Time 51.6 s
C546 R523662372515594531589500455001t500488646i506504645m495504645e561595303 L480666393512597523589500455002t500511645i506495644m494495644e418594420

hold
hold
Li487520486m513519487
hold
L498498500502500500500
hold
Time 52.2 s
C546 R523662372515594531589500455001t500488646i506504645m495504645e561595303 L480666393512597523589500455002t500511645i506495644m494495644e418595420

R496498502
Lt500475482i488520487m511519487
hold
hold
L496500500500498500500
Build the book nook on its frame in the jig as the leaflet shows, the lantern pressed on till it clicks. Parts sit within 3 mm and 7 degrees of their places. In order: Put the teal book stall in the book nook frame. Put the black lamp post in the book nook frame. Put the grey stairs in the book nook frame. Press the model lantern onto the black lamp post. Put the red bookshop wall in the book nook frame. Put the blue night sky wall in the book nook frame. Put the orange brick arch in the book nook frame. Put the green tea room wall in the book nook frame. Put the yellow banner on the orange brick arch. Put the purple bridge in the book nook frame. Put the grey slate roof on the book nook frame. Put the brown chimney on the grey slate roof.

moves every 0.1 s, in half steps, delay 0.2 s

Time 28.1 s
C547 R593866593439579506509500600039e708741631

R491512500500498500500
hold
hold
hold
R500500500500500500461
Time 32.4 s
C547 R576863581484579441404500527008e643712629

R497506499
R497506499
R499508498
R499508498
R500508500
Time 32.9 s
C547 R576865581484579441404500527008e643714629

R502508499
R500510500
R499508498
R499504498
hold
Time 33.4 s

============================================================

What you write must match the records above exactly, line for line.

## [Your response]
Time 51.6 s
C546 R523662372515594531589500455001t500488646i506504645m495504645e561595303 L480666393512597523589500455002t500511645i506495644m494495644e418594420

hold
hold
Li487520486m513519487
hold
L498498500502500500500
hold
Time 52.2 s
C546 R523662372515594531589500455001t500488646i506504645m495504645e561595303 L480666393512597523589500455002t500511645i506495644m494495644e418595420

R496498502
Lt500475482i488520487m511519487
hold
hold
L496500500500498500500
Build the book nook on its frame in the jig as the leaflet shows, the lantern pressed on till it clicks. Parts sit within 3 mm and 7 degrees of their places. In order: Put the teal book stall in the book nook frame. Put the black lamp post in the book nook frame. Put the grey stairs in the book nook frame. Press the model lantern onto the black lamp post. Put the red bookshop wall in the book nook frame. Put the blue night sky wall in the book nook frame. Put the orange brick arch in the book nook frame. Put the green tea room wall in the book nook frame. Put the yellow banner on the orange brick arch. Put the purple bridge in the book nook frame. Put the grey slate roof on the book nook frame. Put the brown chimney on the grey slate roof.

moves every 0.1 s, in half steps, delay 0.2 s

Time 28.1 s
C547 R593866593439579506509500600039e708741631

R491512500500498500500
hold
hold
hold
R500500500500500500461
Time 32.4 s
C547 R576863581484579441404500527008e643712629

R497506499
R497506499
R499508498
R499508498
R500508500
Time 32.9 s
C547 R576865581484579441404500527008e643714629

R502508499
R500510500
R499508498
R499504498
hold
Time 33.4 s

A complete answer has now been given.